A firm that does not want its customer orders executed against its own quotes may turn on the Anti Internalization Qualifier (AIQ) feature. This will prevent a customer’s order entered by the firm from being executed against its own quote.

Anonymously Displaying Customer Orders

At times there may be reasons that a market maker does not want to change the price of its displayed quote or want to add the customer’s order to its displayed size. In these situations, the market maker may anonymously display the customer’s order through the “NSDQ” function available through the NASDAQ system. The NSDQ function is available to all market makers and displays the total number of shares routed to the NSDQ function at the best price by all participants. Orders routed to the NSDQ function cannot be attributed to the market maker who received the order. As a result orders that are displayed anonymously are considered “non attributable” orders. Orders that appear with the market participant’s ID are considered attributable orders since other market participants know the identity of the firm entering the order.

The Manning Rule

In addition to displaying the customer’s limit order, a firm who accepts limit orders must protect that order. A firm may not compete with a customer’s limit order by executing an order for its own account at a price that would satisfy the customer’s limit. If the firm executes an order for its own account at a price that would satisfy the customer’s limit order the firm must execute the customer’s order at the same price and for the same number of shares within 60 seconds. Broker dealers who route orders to ECNs, or other firms to be displayed, must still protect the customer’s limit order and are not relieved of their obligations under The Manning Rule. If the firm has a payment for order flow, clearing agreement or any other understanding with the firm that it routes orders to for execution the firm receiving the order must protect and provide price improvement for the orders. Orders from institutional customers and large orders for 10,000 shares and having value of more than $100,000 are not required to be protected under The Manning Rule. If the firm accepts limit orders that will not be protected under The Manning Rule, the firm must disclose the conditions at the time the order is accepted. If the market-making desk is holding a customer’s limit order that is subject to The Manning Rule, no trading desk anywhere within the firm may knowingly execute a proprietary order that would compete with the customer’s order. If the firm has sufficient barriers between its trading desks and the other desks do not have knowledge of the customer’s order, the other desks are not bound by The Manning Rule. If prior to displaying a customer’s limit order that is better than the inside market, the firm receives an offsetting market order, the firm must execute the market order at a price that at least equals the price of the limit order it’s holding. Only customer orders entered for at least one round lot between 9:30 AM and 6:30 PM EST are required to be protected under The Manning rule.
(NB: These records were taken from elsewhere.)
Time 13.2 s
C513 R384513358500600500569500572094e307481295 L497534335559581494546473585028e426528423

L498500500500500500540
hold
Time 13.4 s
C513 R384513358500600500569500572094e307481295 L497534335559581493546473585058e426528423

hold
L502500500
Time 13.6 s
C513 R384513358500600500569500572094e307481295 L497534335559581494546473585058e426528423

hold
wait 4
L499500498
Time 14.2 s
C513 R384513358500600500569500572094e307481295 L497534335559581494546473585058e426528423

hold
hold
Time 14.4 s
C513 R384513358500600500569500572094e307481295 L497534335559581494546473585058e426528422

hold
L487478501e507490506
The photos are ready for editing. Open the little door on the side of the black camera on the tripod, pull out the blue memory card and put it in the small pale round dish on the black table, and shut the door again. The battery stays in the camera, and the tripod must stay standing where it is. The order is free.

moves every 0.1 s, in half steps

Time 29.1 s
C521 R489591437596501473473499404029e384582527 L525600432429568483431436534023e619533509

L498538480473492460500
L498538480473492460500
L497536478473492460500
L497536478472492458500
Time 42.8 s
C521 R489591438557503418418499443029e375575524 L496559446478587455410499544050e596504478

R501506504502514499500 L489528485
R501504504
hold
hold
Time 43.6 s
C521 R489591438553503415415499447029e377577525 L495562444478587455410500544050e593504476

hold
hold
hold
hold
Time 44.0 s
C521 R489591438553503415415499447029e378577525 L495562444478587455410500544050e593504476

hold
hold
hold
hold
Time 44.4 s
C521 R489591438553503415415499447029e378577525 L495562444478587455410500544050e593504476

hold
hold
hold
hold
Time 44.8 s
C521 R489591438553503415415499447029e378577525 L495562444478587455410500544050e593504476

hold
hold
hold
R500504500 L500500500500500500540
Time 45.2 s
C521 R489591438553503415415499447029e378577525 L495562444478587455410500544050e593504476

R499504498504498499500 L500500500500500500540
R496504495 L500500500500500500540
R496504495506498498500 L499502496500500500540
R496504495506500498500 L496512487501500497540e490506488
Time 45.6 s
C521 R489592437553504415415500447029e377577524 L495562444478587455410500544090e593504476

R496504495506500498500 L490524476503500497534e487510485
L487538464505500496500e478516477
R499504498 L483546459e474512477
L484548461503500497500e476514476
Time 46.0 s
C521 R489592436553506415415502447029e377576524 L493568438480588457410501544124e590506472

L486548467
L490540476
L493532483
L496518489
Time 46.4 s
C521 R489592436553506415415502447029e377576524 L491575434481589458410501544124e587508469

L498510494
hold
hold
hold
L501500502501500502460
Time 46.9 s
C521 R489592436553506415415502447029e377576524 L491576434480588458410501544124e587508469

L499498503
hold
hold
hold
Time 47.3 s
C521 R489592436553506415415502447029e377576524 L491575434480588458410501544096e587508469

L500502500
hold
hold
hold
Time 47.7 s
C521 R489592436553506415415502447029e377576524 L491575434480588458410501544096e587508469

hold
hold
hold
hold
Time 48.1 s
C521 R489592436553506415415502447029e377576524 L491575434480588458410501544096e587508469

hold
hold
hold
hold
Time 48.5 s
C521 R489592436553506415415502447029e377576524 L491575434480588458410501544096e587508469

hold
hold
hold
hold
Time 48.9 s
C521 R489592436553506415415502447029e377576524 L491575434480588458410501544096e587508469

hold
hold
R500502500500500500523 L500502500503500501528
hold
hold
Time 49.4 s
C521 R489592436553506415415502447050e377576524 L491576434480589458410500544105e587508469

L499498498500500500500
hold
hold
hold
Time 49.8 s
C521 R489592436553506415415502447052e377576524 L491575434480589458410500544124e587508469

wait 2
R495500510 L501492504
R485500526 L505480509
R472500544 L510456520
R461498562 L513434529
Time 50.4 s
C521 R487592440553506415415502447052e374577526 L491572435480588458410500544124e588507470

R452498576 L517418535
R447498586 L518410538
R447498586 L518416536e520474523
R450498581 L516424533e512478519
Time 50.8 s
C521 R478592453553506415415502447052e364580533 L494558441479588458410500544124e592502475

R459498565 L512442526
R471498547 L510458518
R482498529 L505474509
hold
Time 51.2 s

Undisplayed Customer Limit Orders

If a firm is holding an undisplayed customer limit order and subsequently receives an offsetting market order the firm must price improve the market order by crossing it with the undisplayed customer limit order. If a market maker is holding an undisplayed customer limit order to purchase 500 shares of TYUI at 20.10 when the market for the stock is 20.05 – 20.10, and the firm receives a market order to sell 500 share of TYUI the firm may not execute the market sell order at 20.05 but must price improve the order by executing it against the undisplayed limit order it is holding to purchase 500 shares of TYUI at 20.10. The firm could purchase the 500 shares for its own inventory only if it purchased the shares at a price that is greater than the customer’s limit price. If the firm purchased the stock at 20.10 it would owe the customer a fill on their limit order at 20.10.